In the event of a failure, clustered Threat Grid Appliances will not lose any data, with the exception of any analysis being actively run by the failed node, and will recover service with a minimal (less than one minute) service disruption period and no user involvement.

Most failures will recover in less than a minute if the number of available nodes is not smaller than the number shown in the Nodes Required column in the Failure Tolerances table; or will recover after the number of available nodes increases to meet that count. This is true if the cluster was in a healthy state prior to failures (as indicated by services listed as Replicated on the Clustering page).

The number of failures a cluster of a given size is expected to tolerate is shown in the following table.

Table 1. Failure Tolerances

Cluster Size

Failures Tolerated

Nodes Required

1 0 1
2 1* 1*
3 1 2
4 1 3
5 2 3
6 2 4
7 3 4

These figures represent best-case scenarios. If the cluster is not showing green across the board when all nodes are up, then it may not be able to tolerate the full failure count indicated.

For example, if you have a 5-node cluster size with 2 failures tolerated, 3 nodes required, and all 5 appliances are actively processing data, the cluster will be able to reconfigure itself and continue operation without human administrative action if up to 2 failures take place.
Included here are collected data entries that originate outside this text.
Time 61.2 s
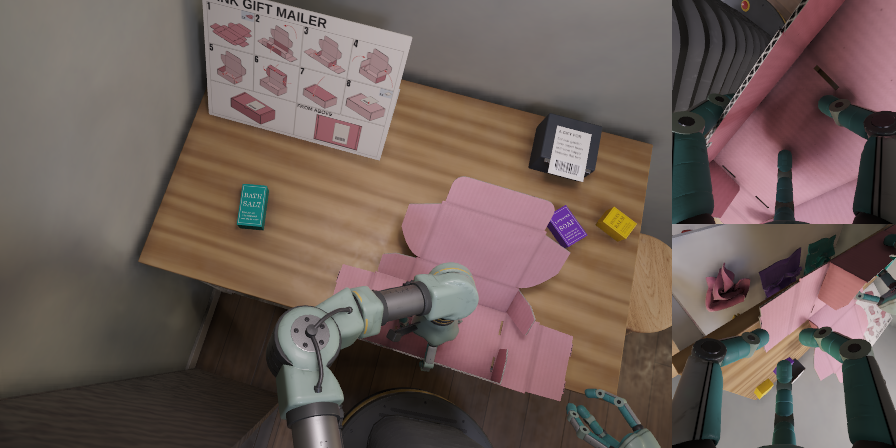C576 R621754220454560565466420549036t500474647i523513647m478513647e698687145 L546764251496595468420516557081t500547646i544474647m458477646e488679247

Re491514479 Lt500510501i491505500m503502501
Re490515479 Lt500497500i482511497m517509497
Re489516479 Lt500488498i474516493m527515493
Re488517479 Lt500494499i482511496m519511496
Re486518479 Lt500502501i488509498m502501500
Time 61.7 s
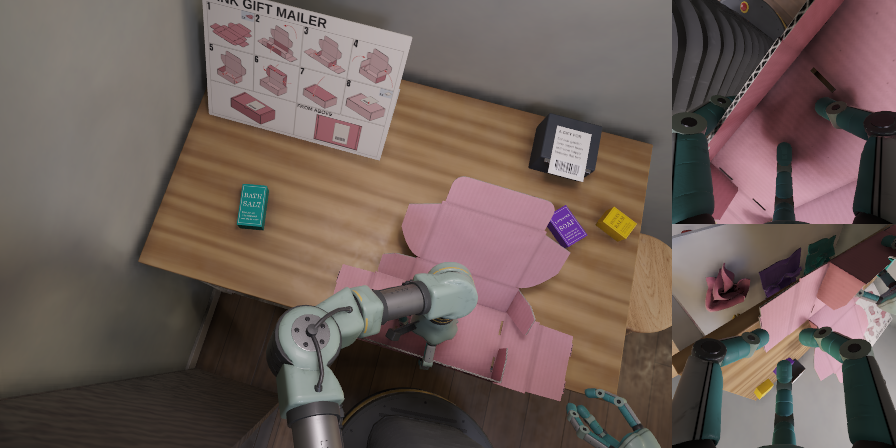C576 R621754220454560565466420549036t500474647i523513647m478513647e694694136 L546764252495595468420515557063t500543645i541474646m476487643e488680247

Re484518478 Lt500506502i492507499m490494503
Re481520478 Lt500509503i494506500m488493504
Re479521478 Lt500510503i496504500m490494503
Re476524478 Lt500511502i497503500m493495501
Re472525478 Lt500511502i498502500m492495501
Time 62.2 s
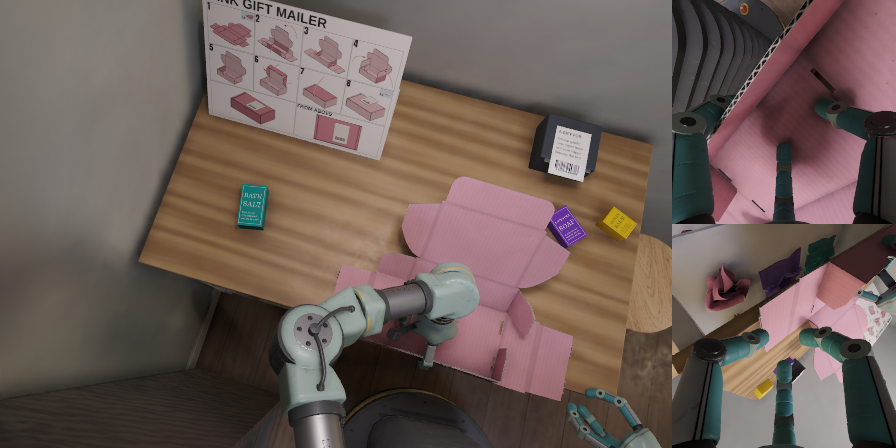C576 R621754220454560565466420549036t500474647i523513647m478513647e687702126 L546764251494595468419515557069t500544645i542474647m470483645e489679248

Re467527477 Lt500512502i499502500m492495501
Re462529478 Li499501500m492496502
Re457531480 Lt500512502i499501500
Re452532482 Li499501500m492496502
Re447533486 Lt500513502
Another consideration, in a 5-, 6-, or 7-node cluster, the +1 in the number of failures tolerated means that the percentage of nodes that can fail is higher, which is particularly important because the number of nodes acts as a multiplier to the failure rate. (If you have two nodes, and each has a hardware fault once every 10 years, then you just change your hardware fault rate to once every 5 years.)

Failure Recovery

Most failures recover automatically. If not, you should contact Threat Grid Support (support@threatgrid.ccom), or restore the data from backups. See Restore Backup Content for more information.

API/Usage Characteristics

Status of samples submitted to any node in a cluster may be queried from any other node in the cluster; there is no need to track to which individual node a submission took place.

Processing of sample submissions made to one node will be split across all nodes in the cluster; there is no need to actively load-balance from the client side.
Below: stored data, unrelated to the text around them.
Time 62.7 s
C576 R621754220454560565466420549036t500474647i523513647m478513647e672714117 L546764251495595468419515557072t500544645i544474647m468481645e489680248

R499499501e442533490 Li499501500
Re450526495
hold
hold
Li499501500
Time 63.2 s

Operational/Adminstrative Characteristics

In a cluster with two nodes, one of the nodes is the tiebreaker and acts as a single-point-of-failure. However, the other node may be removed from the cluster without ill effect (beyond transient failures during cutover). When a 2-node cluster is healthy (both nodes are fully operational), the tiebreaker designation may be modified by the user, to alter which of the nodes is a single point of failure.
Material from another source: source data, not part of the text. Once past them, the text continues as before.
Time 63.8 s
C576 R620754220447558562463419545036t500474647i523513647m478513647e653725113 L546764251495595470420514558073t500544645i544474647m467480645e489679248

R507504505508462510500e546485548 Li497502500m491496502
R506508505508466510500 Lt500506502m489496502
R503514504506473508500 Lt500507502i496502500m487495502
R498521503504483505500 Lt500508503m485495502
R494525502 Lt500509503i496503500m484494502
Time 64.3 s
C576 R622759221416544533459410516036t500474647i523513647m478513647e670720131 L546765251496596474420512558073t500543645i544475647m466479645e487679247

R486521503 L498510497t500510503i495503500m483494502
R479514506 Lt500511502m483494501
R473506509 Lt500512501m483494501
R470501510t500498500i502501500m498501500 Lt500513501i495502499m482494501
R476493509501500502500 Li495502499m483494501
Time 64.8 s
Service may be temporarily disrupted during a failover event; samples which were actively running during a failover will not be automatically rerun.

In the context of clustering, capacity refers to throughput, not storage. A cluster with three nodes prunes data to the same maximum storage levels as a single Threat Grid Appliance. Consequently, a cluster of three 5000-sample appliances, with a total 15,000-samples/day rate limit, will (when used at full capacity), have retention minimums of 33 percent shorter than the 10,000-sample/day estimates provided in the Threat Grid Appliance Data Retention Notes on Cisco.com.

Sample Deletion

Support for deleting samples is available on Threat Grid Appliances (v2.5.0 or later):

  • The Delete option is available in the Actions menu in the samples list.

  • The Delete button is available in the upper-right corner of the sample analysis report.


Note

It may take up to 24 hours for backup copies of deleted samples to be removed from all nodes.


Deleted samples are removed from the shared NFS store immediately; removed from the node processing the deletion request immediately, but the other nodes will lag until the nightly cron job is run. In clustered mode, the NFS store is considered the primary source for samples, so even if the sample is not physically removed from other nodes, it should no longer be retrievable from any of them.

In Threat Grid Appliance v2.7 and later, sample deletion is extended to include artifacts, which matches the behavior of the cloud product.